Still, the investment bank’s shares fell 2.8 per cent as it also disclosed an almost US$1 billion (RM4.13 billion) loss from the collapse of private fund Archegos.

Shares of JPMorgan Chase & Co, Goldman Sachs Group , Bank of America Corp and Wells Fargo & Co rose between 0.7 per cent and 3.8 per cent. The S&P financials index climbed to a second consecutive record finish.

“When this is all put in context, and compared with other sectors including technology, we’re going to see the financials’ results look very powerful,” said Diane Jaffee, senior portfolio manager at TCW.

“Given what we know about the Fed’s loosening on caps for dividend increases and buybacks after the next CCAR results in June, I think we’ll have a very strong half-year — at least — for financials.”

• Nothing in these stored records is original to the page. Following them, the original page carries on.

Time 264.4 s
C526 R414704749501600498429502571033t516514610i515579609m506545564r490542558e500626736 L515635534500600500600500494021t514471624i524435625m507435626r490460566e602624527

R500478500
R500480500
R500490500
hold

The Dow Jones Industrial Average rose 164.68 points, or 0.48 per cent, to 34,200.67; the S&P 500 gained 15.05 points, or 0.36 per cent, at 4,185.47; and the Nasdaq Composite added 13.58 points, or 0.1 per cent, at 14,052.34.

For the week, the S&P rose 1.4 per cent, the Dow added 1.2 per cent and the Nasdaq gained 1.1 per cent.

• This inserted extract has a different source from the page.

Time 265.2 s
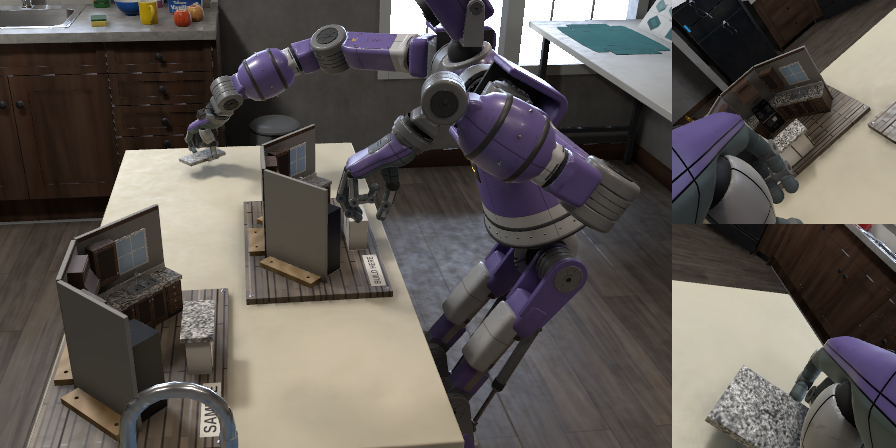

The Federal Reserve’s pledge to keep interest rates low despite higher inflation has also revived demand for richly valued technology stocks, although bond yields edged higher again yesterday after hitting multi-week lows a day earlier.

Of the tech-related behemoths that helped led Wall Street’s recovery last year from the coronavirus-fuelled crash, Apple Inc slipped 0.3 per cent yesterday, but Amazon.com Inc, Tesla Inc and Microsoft Corp all gained between 0.1 per cent and 0.6 per cent.

Volume on US exchanges was 9.99 billion shares, compared with the 11.02 billion average for the full session over the last 20 trading days.

Advancing issues outnumbered declining ones on the NYSE by a 1.36-to-1 ratio; on Nasdaq, a 1.20-to-1 ratio favoured decliners.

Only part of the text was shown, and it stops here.